And then of me getting my ticket scanned:
And then because I was so far ahead of both of them, a picture of Chris running into the the stands:
When I got in there were already people in the right field seats, but somehow all ten or so of them missed an easter egg in the last row, and I made sure to scoop it up:
Chris’ lateness also might have helped him, because he took a while through the seats as well and found an easter egg of his own by the foul pole. And when Andy got to the seats, this was my happy reaction to already having one baseball on the day:
My next ball of the day came when A-Rod, who I coming into this series I completely forgot was still in baseball, hit a ball that didn’t look like it was going to clear the wall near the bullpen, but I kind of jogged in the direction of it just in case. Then, when the did hit the warning track dirt, that jogged turned into a sprint, and I had my second ball of the day:
I then turned and asked the kid in the front row if he wanted the ball. When he said, “Sure” normally I would have just tossed it to him, but Andy told me to go and hand it to him for the picture you are about to see:
And so while I took my spot at the back of the section:
Chris was towards the beginning of what was a pretty boring day for him in terms of hit baseballs:
Not that the rest of my time in the right field seats was particularly productive. I had a couple near misses, but no other baseballs. First there was this baseball that I had judged, but was a going to land two rows behind me:
An then this ball that you can see being picked up by another guy:
Then the group changed and both Chris and I–seen by us both having our backpacks on–were ready to head out to left field:
And in a move of friendly competition, when Chris ran to his left towards a ball that was hit that way, I didn’t even go after the ball and instead bolted to left field in order to secure my spot out there:
My third ball of the day was almost a mirror image of my second in that it was another ground rule double right up against the bullpen that I jogged after but then sprinted for once I realized it was going over:
(The “mirror” part being that it was on the other side of the field.)

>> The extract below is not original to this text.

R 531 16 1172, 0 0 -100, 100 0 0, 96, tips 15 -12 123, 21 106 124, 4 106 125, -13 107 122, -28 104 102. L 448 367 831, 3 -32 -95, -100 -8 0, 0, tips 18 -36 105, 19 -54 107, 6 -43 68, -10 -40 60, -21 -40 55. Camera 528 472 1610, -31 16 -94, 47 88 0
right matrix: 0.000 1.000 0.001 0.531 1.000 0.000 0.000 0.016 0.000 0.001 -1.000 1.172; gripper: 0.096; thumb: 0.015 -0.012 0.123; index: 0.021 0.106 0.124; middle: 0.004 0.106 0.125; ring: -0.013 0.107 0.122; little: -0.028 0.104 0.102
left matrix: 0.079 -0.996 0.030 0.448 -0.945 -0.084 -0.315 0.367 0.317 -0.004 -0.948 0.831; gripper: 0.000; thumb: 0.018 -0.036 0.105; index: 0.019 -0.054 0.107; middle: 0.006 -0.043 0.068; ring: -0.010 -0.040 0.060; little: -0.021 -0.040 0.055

That was ball 3 for me, meaning the next one would be 100 for me at Yankee Stadium. So while I went into foul ground when the Angels started throwing, there was a huge chunk of me that hoped I didn’t get a ball down there, because I wanted to get a hit baseball. That said, I’m not good enough to have the luxury of getting a specific baseball the way I want it, so I mostly just wanted to not get shutout the rest of the game.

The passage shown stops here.